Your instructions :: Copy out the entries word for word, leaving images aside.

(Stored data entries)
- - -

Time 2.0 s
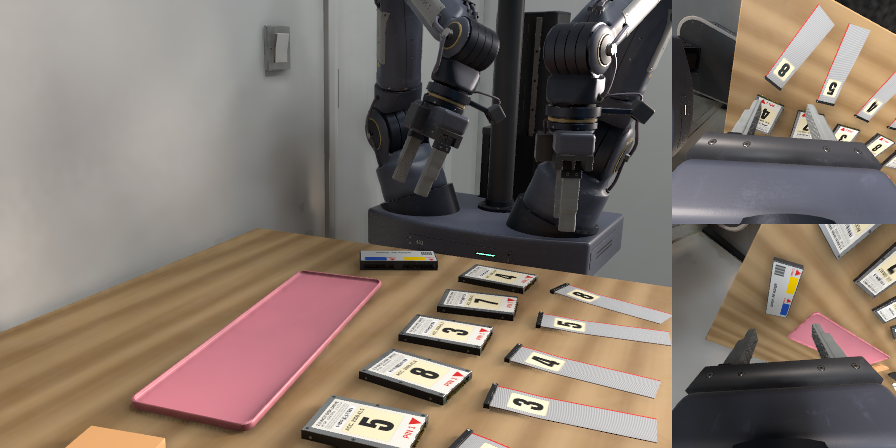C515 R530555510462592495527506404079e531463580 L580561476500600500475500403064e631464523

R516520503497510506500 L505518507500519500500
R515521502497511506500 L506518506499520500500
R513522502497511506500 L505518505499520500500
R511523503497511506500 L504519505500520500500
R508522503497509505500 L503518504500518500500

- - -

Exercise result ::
Time 2.0 s
C515 R530555510462592495527506404079e531463580 L580561476500600500475500403064e631464523

R516520503497510506500 L505518507500519500500
R515521502497511506500 L506518506499520500500
R513522502497511506500 L505518505499520500500
R511523503497511506500 L504519505500520500500
R508522503497509505500 L503518504500518500500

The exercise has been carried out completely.